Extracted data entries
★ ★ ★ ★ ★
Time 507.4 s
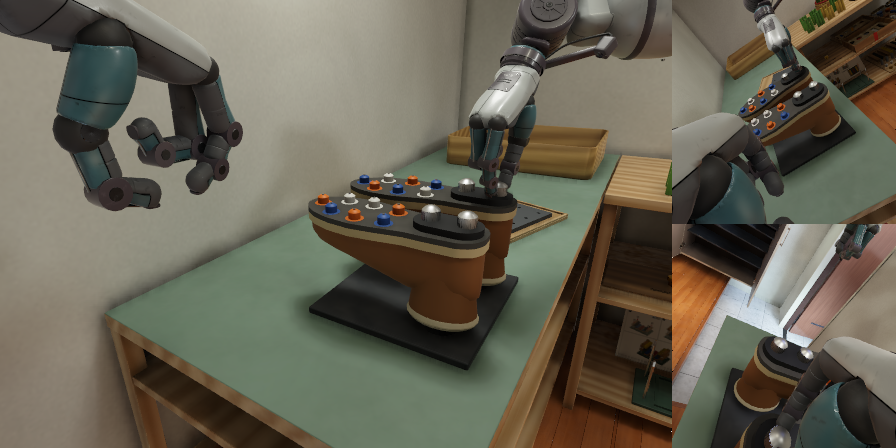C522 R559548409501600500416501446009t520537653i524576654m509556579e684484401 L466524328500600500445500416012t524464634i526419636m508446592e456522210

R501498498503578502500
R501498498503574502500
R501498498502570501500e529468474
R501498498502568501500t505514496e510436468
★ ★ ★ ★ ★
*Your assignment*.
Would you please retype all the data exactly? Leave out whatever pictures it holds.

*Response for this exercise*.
Time 507.4 s
C522 R559548409501600500416501446009t520537653i524576654m509556579e684484401 L466524328500600500445500416012t524464634i526419636m508446592e456522210

R501498498503578502500
R501498498503574502500
R501498498502570501500e529468474
R501498498502568501500t505514496e510436468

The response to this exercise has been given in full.